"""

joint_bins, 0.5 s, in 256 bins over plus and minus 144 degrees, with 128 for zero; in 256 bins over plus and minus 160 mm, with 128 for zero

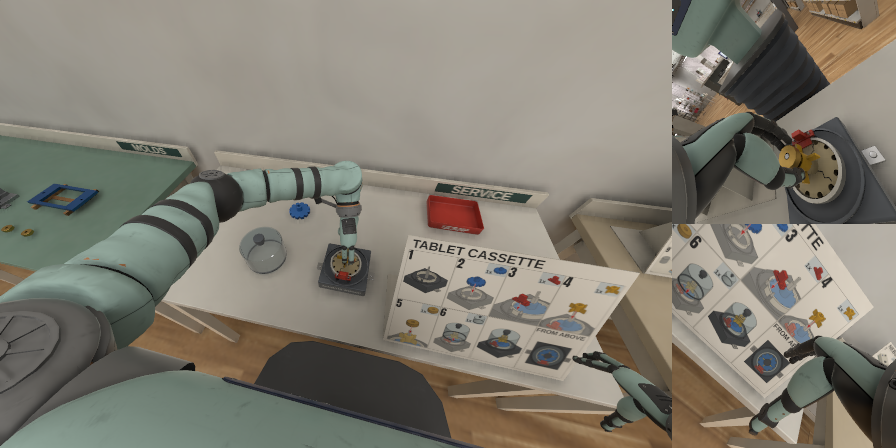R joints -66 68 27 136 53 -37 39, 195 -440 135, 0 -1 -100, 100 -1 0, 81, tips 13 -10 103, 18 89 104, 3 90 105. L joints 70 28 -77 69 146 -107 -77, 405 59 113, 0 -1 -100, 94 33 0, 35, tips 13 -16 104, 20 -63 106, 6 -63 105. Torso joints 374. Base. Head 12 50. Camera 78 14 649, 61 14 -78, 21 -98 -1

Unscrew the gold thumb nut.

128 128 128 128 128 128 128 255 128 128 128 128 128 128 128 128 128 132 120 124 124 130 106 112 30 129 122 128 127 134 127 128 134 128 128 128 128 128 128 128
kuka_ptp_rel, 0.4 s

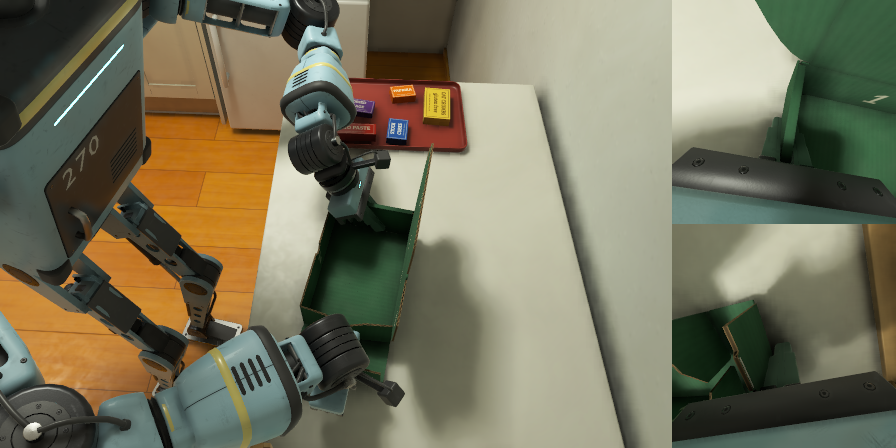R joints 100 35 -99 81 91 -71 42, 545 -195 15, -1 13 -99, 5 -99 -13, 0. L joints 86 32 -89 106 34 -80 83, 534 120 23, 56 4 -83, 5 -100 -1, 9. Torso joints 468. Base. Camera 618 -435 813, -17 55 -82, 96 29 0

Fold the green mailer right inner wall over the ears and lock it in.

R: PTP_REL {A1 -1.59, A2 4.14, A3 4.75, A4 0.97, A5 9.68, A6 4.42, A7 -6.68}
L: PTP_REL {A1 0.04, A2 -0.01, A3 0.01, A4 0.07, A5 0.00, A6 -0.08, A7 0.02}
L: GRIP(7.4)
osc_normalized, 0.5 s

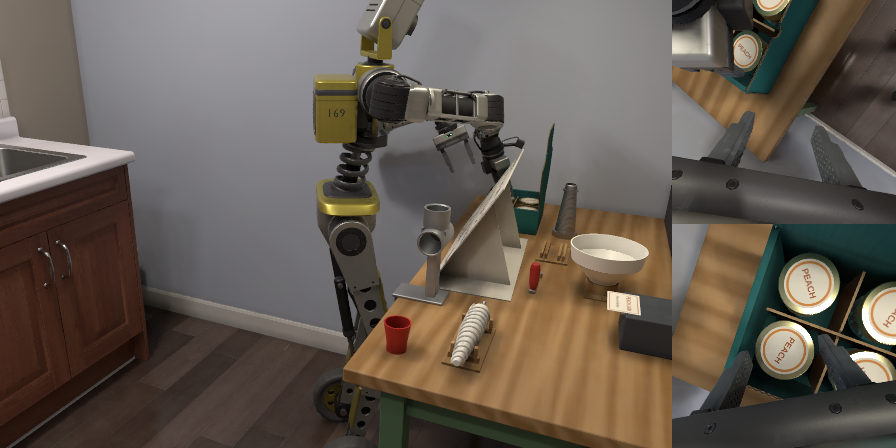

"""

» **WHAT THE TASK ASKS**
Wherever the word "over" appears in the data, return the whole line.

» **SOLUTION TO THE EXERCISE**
joint_bins, 0.5 s, in 256 bins over plus and minus 144 degrees, with 128 for zero; in 256 bins over plus and minus 160 mm, with 128 for zero
Fold the green mailer right inner wall over the ears and lock it in.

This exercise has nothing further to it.